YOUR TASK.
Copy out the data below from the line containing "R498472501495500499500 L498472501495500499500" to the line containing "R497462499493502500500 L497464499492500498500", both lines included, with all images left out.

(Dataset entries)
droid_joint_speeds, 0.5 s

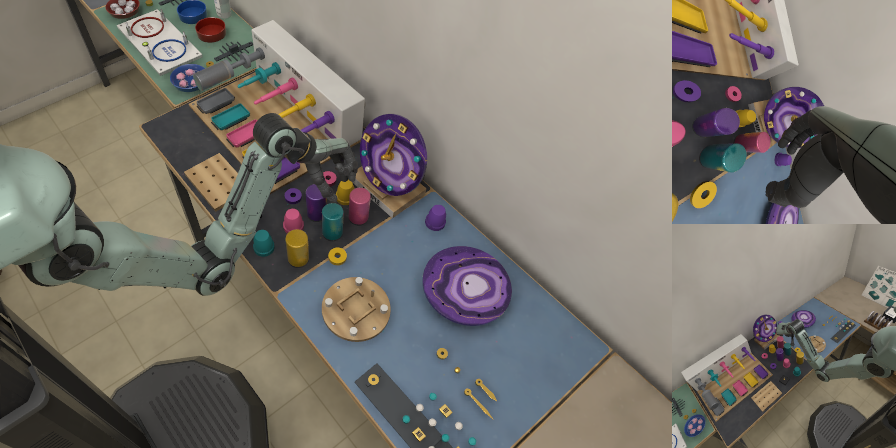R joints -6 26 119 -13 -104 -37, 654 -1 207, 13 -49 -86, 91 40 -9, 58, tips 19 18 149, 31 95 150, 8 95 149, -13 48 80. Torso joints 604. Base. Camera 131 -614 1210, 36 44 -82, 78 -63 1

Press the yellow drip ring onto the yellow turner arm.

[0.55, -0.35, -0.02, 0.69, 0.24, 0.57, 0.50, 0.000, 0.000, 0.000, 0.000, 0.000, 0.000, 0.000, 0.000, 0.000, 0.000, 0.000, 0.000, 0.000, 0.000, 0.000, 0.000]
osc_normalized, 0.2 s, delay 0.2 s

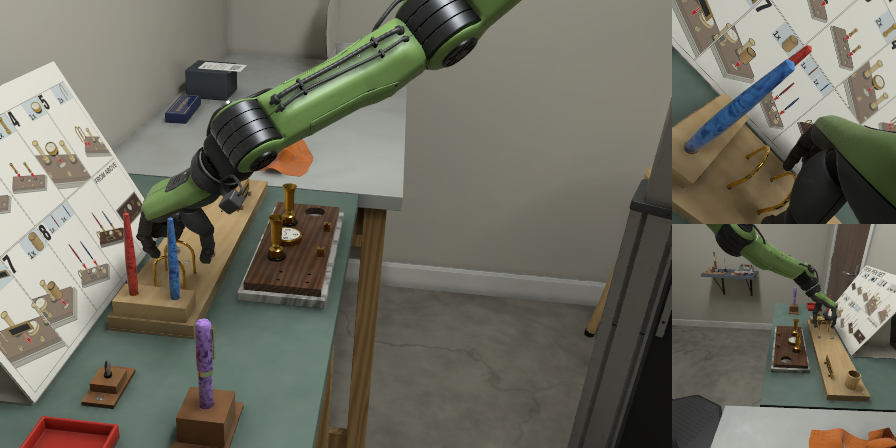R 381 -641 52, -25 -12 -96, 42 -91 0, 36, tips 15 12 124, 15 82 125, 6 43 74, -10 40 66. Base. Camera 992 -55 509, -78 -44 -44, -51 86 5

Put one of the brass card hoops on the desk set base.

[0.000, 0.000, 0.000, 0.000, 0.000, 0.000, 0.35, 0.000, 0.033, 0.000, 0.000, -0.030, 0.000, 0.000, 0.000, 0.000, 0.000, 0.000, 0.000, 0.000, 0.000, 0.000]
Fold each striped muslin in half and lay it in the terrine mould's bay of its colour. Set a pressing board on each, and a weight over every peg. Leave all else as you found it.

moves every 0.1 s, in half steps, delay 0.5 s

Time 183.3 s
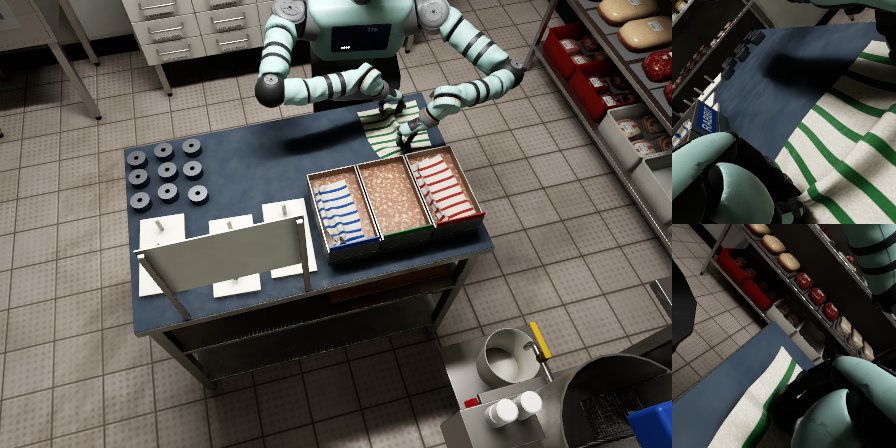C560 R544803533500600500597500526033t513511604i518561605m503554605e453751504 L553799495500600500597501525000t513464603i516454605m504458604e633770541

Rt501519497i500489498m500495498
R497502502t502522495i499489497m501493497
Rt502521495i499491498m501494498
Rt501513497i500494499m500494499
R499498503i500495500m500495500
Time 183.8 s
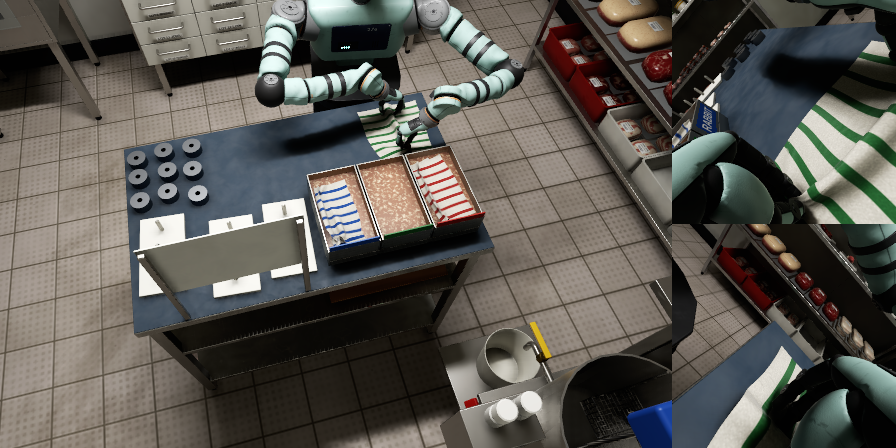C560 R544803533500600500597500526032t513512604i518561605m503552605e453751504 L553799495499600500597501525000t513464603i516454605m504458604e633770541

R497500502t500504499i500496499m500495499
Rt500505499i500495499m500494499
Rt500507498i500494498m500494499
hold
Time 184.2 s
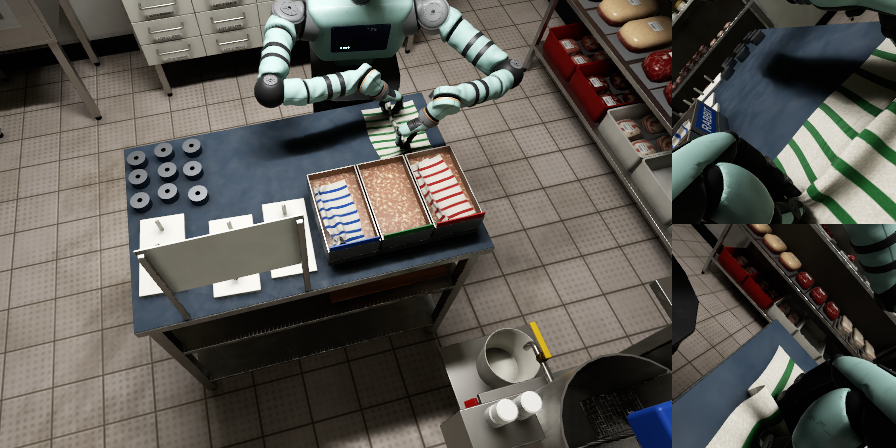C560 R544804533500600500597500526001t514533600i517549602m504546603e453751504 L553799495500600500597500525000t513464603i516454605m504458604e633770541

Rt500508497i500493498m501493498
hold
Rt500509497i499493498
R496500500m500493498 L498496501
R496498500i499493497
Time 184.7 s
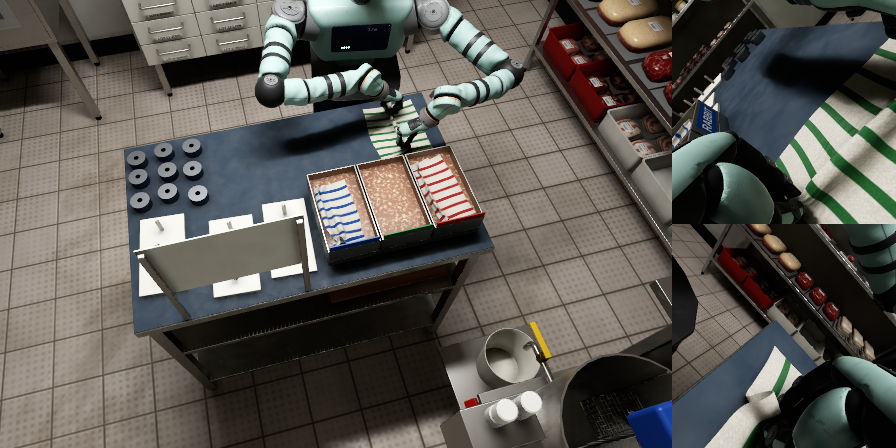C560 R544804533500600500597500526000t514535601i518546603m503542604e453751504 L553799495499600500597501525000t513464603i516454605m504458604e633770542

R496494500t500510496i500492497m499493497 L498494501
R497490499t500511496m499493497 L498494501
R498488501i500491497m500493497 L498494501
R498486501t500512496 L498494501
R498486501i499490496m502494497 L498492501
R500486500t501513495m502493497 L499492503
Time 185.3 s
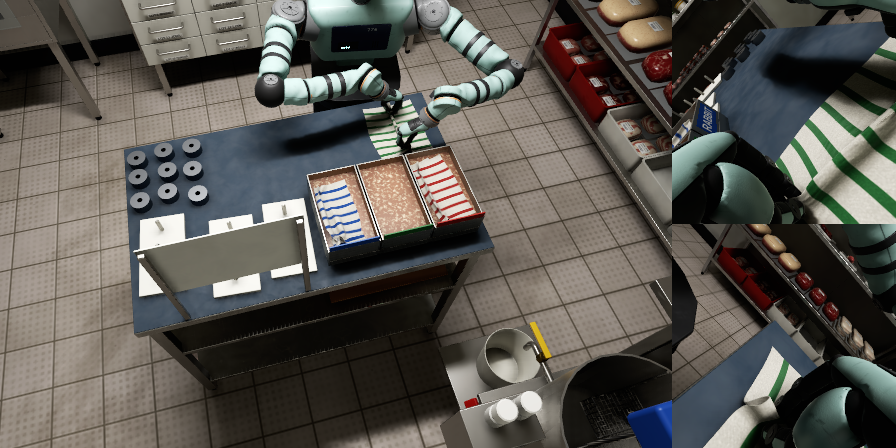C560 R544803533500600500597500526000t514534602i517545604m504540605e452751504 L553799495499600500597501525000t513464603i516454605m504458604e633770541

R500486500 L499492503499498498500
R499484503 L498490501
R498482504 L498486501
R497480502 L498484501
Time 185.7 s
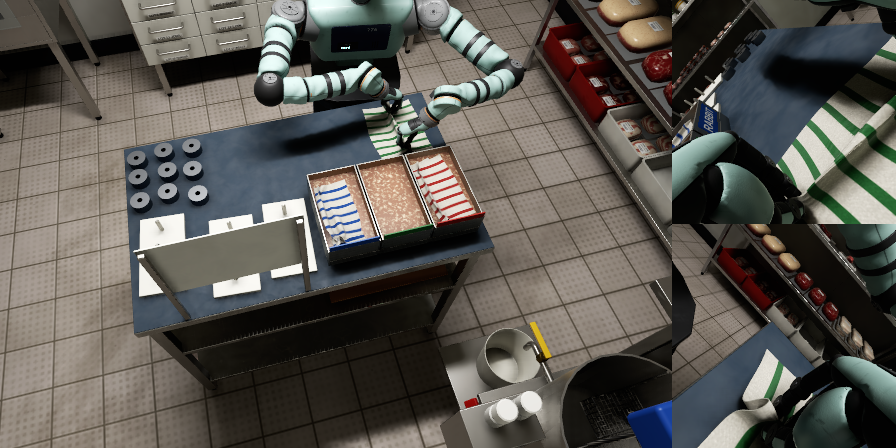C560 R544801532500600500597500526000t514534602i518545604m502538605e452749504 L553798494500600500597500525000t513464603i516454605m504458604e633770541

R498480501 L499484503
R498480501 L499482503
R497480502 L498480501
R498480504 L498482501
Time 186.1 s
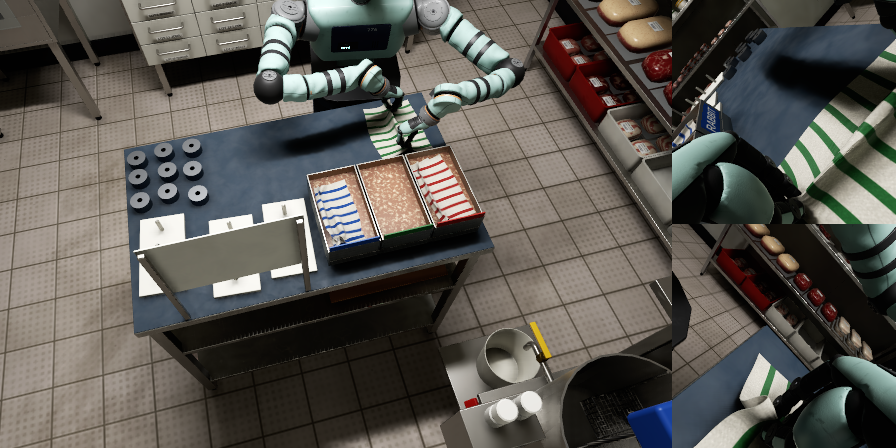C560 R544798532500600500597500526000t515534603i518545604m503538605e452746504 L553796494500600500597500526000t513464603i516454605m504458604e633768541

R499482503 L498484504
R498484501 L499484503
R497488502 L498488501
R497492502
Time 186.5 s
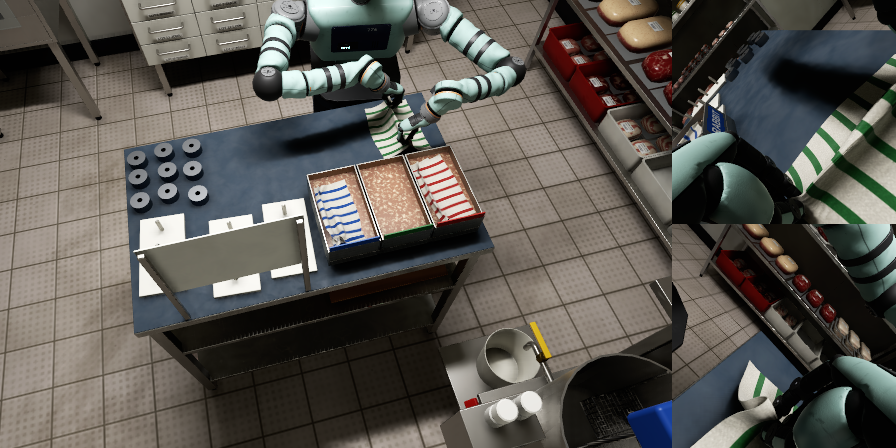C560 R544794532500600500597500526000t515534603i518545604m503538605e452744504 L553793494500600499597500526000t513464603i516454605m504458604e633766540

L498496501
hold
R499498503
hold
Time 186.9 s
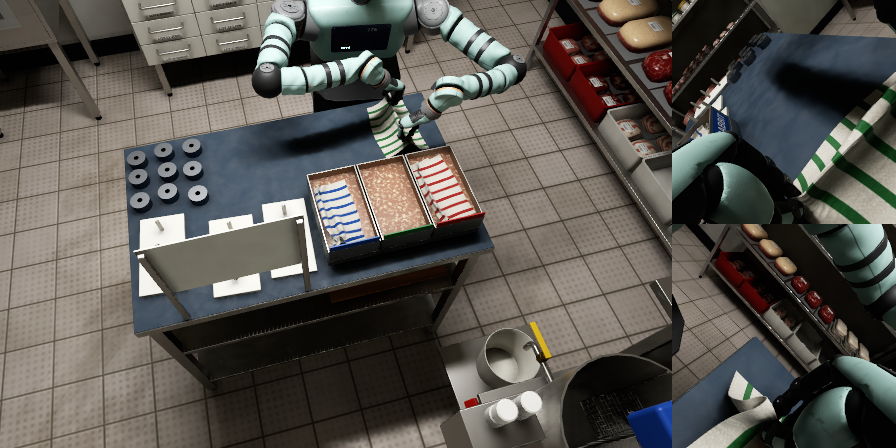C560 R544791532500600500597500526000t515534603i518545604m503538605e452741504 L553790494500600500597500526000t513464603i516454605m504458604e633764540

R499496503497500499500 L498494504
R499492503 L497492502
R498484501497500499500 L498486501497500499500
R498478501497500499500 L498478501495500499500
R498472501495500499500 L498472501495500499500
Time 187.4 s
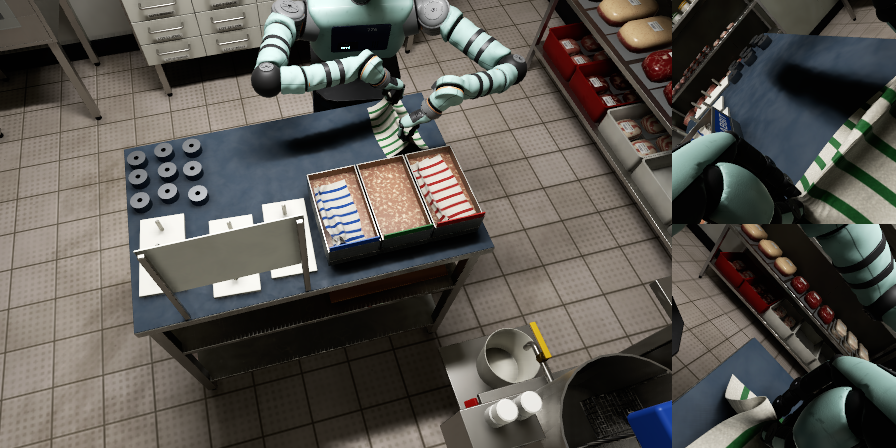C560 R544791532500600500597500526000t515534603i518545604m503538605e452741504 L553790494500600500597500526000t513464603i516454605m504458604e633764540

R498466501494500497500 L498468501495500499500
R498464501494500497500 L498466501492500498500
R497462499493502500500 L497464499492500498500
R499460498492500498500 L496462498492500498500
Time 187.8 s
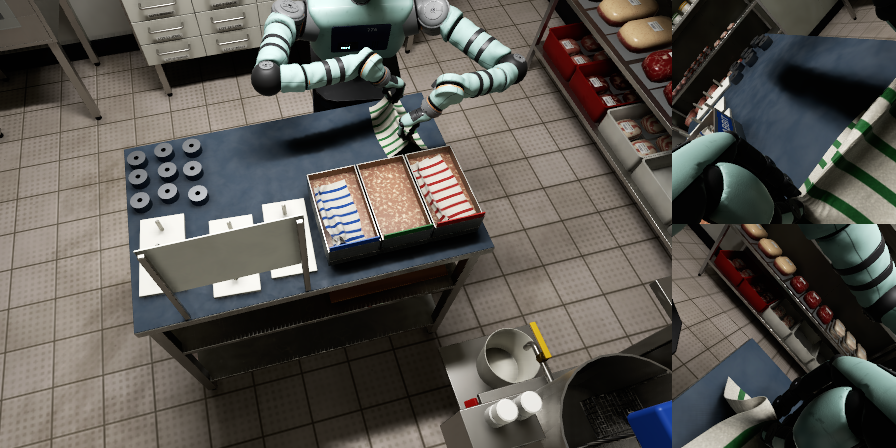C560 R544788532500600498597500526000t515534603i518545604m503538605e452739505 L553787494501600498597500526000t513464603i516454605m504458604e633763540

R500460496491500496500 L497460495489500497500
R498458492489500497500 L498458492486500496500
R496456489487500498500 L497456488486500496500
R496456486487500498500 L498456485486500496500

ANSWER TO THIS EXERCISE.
R498472501495500499500 L498472501495500499500
Time 187.4 s
C560 R544791532500600500597500526000t515534603i518545604m503538605e452741504 L553790494500600500597500526000t513464603i516454605m504458604e633764540

R498466501494500497500 L498468501495500499500
R498464501494500497500 L498466501492500498500
R497462499493502500500 L497464499492500498500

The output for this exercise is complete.